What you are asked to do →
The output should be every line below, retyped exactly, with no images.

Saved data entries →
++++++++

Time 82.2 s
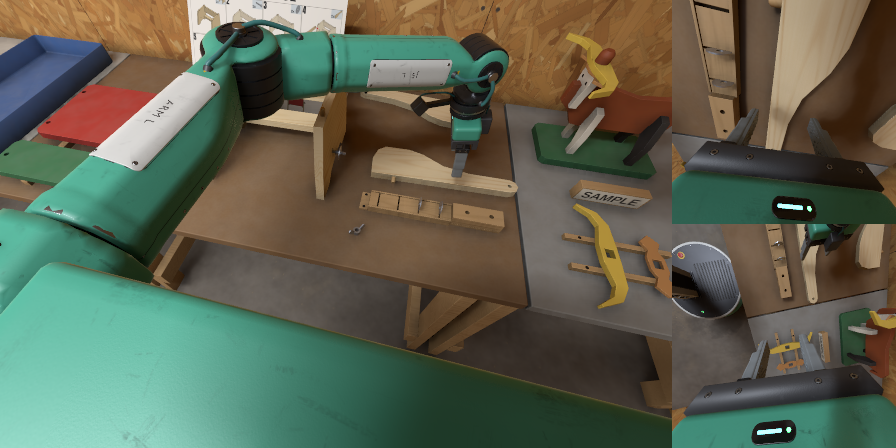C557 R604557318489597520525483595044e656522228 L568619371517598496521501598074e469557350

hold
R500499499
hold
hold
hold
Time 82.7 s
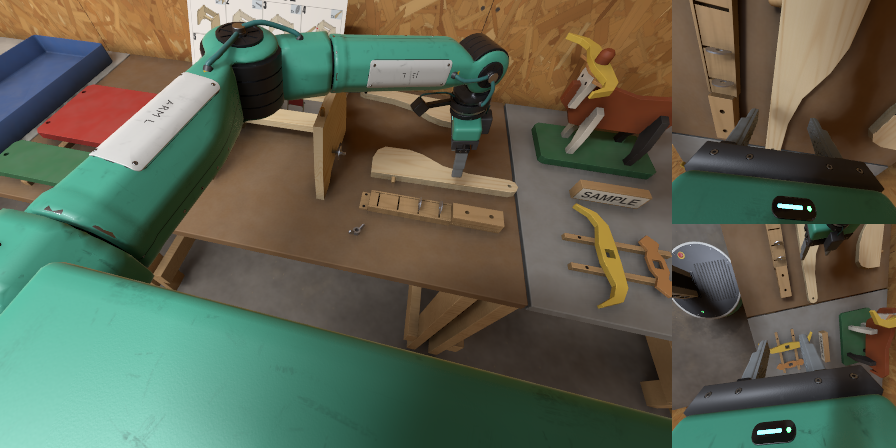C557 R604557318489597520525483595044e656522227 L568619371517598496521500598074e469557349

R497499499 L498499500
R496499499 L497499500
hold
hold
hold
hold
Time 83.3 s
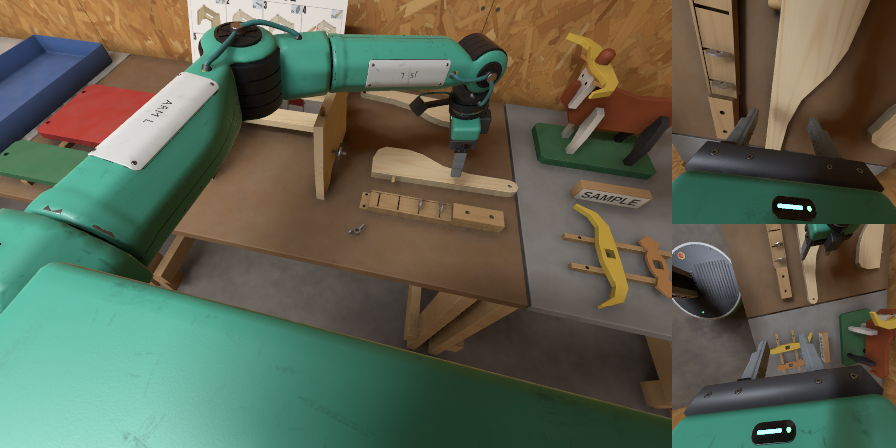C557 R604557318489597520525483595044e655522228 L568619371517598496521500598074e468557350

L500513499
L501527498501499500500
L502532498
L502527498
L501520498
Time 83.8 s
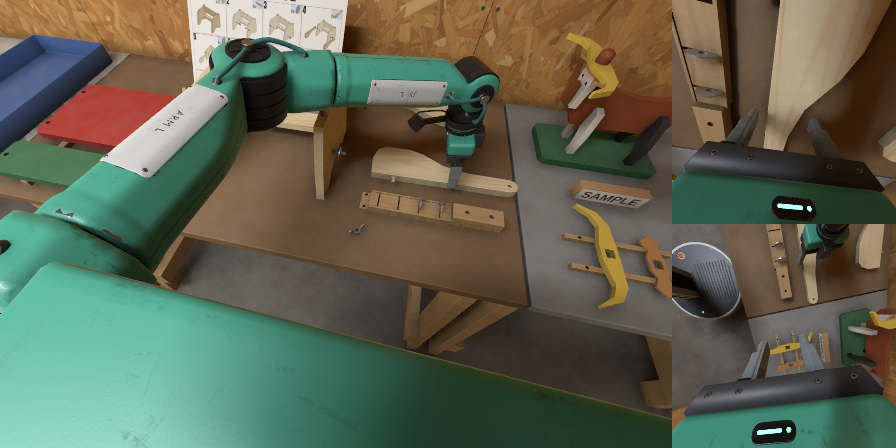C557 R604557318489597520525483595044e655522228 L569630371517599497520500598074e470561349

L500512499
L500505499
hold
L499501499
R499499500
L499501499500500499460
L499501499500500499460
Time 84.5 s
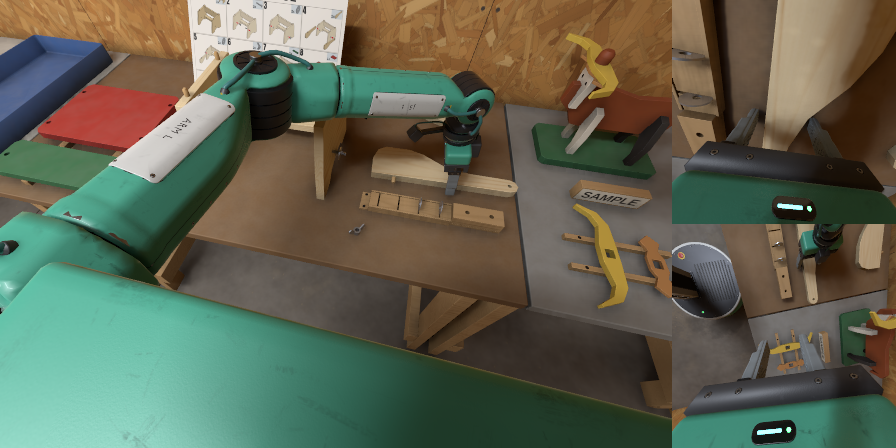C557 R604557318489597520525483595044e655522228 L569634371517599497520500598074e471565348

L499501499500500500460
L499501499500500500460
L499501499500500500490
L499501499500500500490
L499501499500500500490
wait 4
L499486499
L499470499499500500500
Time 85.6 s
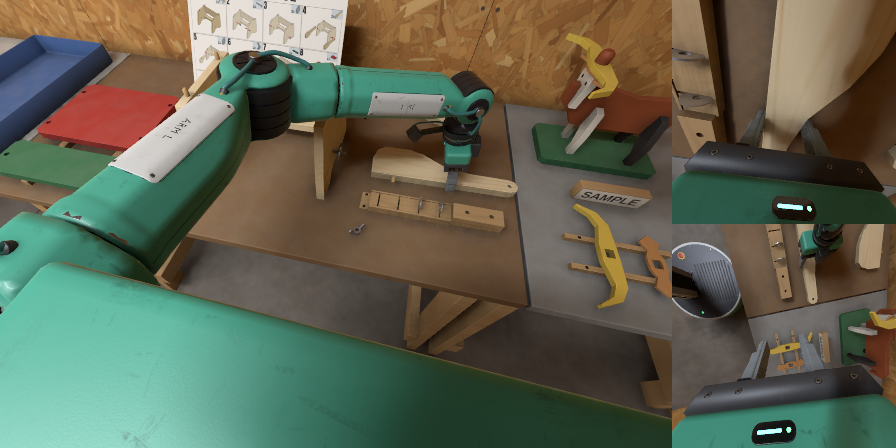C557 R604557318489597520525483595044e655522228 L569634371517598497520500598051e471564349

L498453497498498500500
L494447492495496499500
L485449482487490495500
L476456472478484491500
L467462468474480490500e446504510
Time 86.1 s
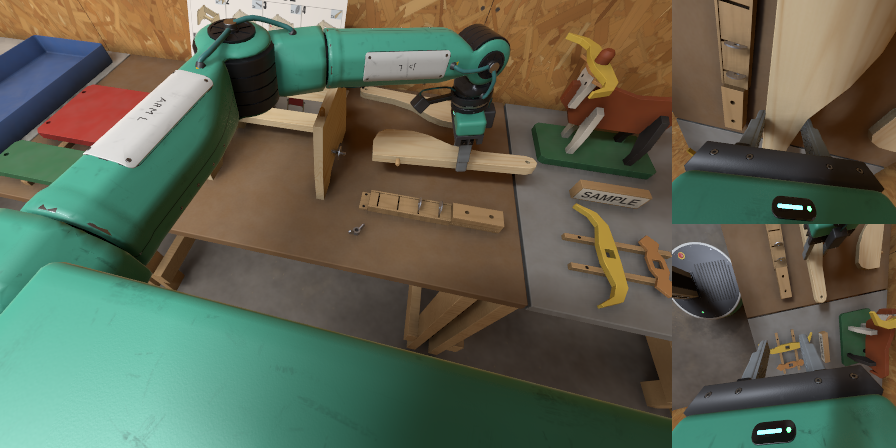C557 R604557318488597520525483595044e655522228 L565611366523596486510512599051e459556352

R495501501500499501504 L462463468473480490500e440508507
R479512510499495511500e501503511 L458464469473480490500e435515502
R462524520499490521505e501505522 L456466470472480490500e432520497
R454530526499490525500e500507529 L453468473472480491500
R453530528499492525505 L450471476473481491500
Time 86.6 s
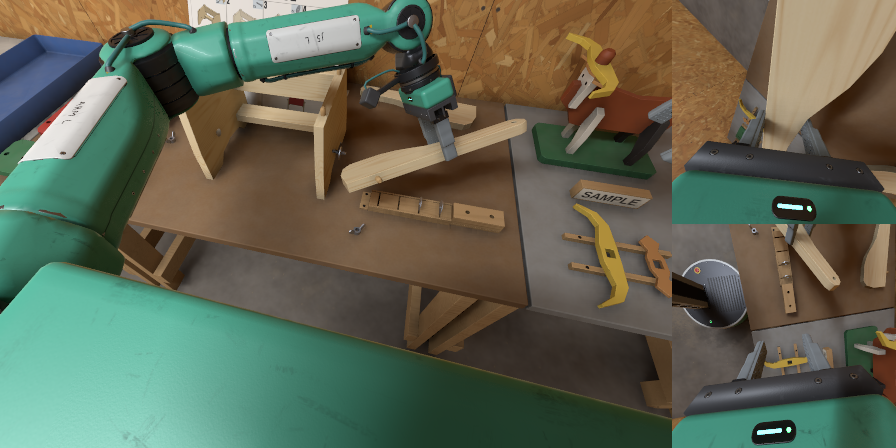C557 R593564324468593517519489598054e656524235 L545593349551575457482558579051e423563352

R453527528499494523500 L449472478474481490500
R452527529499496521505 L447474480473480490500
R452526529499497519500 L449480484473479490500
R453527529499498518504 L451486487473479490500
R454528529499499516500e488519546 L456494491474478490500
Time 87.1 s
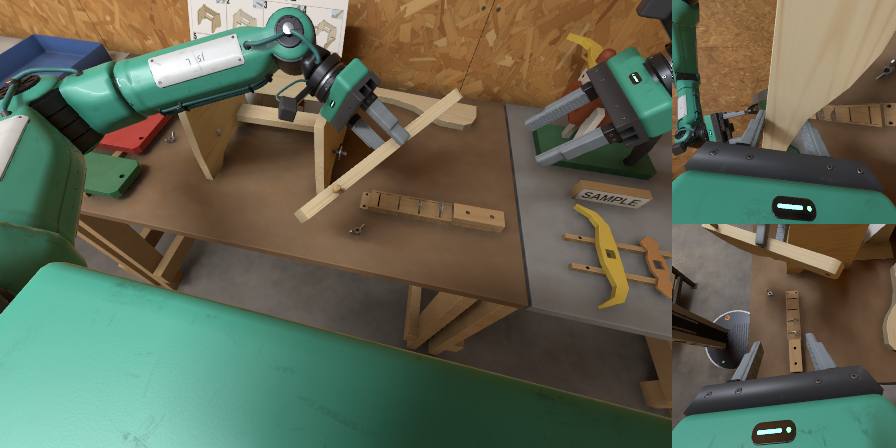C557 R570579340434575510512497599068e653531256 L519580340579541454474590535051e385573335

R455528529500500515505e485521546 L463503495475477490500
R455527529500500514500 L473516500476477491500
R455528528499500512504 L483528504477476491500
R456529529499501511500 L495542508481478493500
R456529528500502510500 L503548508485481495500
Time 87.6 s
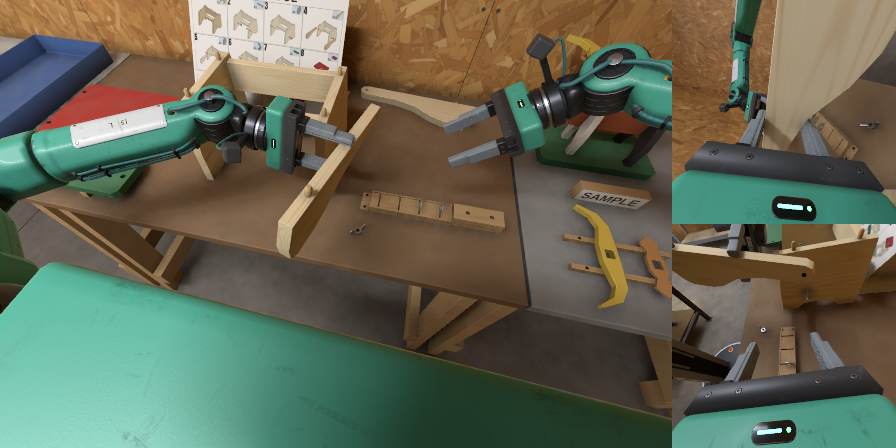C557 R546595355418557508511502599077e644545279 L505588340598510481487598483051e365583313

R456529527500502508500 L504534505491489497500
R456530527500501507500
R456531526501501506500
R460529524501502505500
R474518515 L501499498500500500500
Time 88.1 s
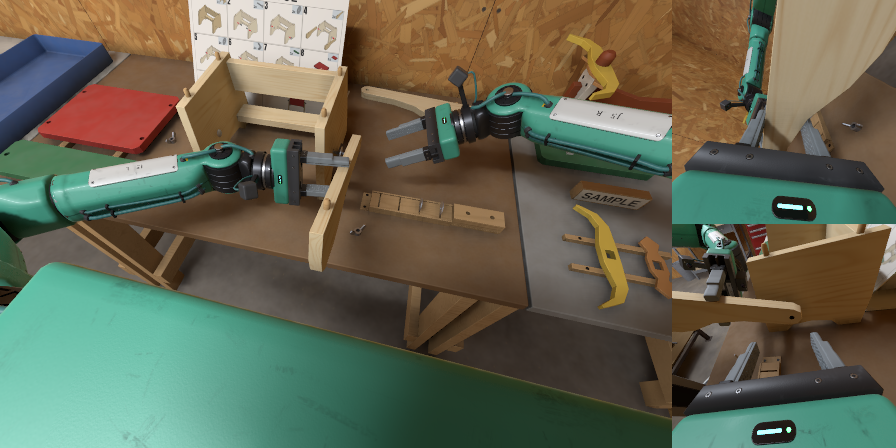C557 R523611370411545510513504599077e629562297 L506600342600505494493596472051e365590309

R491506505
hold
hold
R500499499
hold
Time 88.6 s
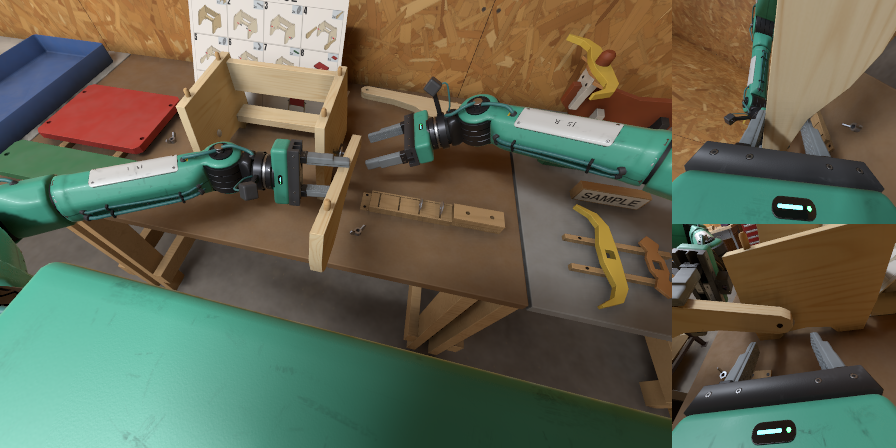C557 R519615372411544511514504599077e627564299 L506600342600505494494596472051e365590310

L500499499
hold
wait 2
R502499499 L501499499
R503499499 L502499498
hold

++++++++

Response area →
Time 82.2 s
C557 R604557318489597520525483595044e656522228 L568619371517598496521501598074e469557350

hold
R500499499
hold
hold
hold
Time 82.7 s
C557 R604557318489597520525483595044e656522227 L568619371517598496521500598074e469557349

R497499499 L498499500
R496499499 L497499500
hold
hold
hold
hold
Time 83.3 s
C557 R604557318489597520525483595044e655522228 L568619371517598496521500598074e468557350

L500513499
L501527498501499500500
L502532498
L502527498
L501520498
Time 83.8 s
C557 R604557318489597520525483595044e655522228 L569630371517599497520500598074e470561349

L500512499
L500505499
hold
L499501499
R499499500
L499501499500500499460
L499501499500500499460
Time 84.5 s
C557 R604557318489597520525483595044e655522228 L569634371517599497520500598074e471565348

L499501499500500500460
L499501499500500500460
L499501499500500500490
L499501499500500500490
L499501499500500500490
wait 4
L499486499
L499470499499500500500
Time 85.6 s
C557 R604557318489597520525483595044e655522228 L569634371517598497520500598051e471564349

L498453497498498500500
L494447492495496499500
L485449482487490495500
L476456472478484491500
L467462468474480490500e446504510
Time 86.1 s
C557 R604557318488597520525483595044e655522228 L565611366523596486510512599051e459556352

R495501501500499501504 L462463468473480490500e440508507
R479512510499495511500e501503511 L458464469473480490500e435515502
R462524520499490521505e501505522 L456466470472480490500e432520497
R454530526499490525500e500507529 L453468473472480491500
R453530528499492525505 L450471476473481491500
Time 86.6 s
C557 R593564324468593517519489598054e656524235 L545593349551575457482558579051e423563352

R453527528499494523500 L449472478474481490500
R452527529499496521505 L447474480473480490500
R452526529499497519500 L449480484473479490500
R453527529499498518504 L451486487473479490500
R454528529499499516500e488519546 L456494491474478490500
Time 87.1 s
C557 R570579340434575510512497599068e653531256 L519580340579541454474590535051e385573335

R455528529500500515505e485521546 L463503495475477490500
R455527529500500514500 L473516500476477491500
R455528528499500512504 L483528504477476491500
R456529529499501511500 L495542508481478493500
R456529528500502510500 L503548508485481495500
Time 87.6 s
C557 R546595355418557508511502599077e644545279 L505588340598510481487598483051e365583313

R456529527500502508500 L504534505491489497500
R456530527500501507500
R456531526501501506500
R460529524501502505500
R474518515 L501499498500500500500
Time 88.1 s
C557 R523611370411545510513504599077e629562297 L506600342600505494493596472051e365590309

R491506505
hold
hold
R500499499
hold
Time 88.6 s
C557 R519615372411544511514504599077e627564299 L506600342600505494494596472051e365590310

L500499499
hold
wait 2
R502499499 L501499499
R503499499 L502499498
hold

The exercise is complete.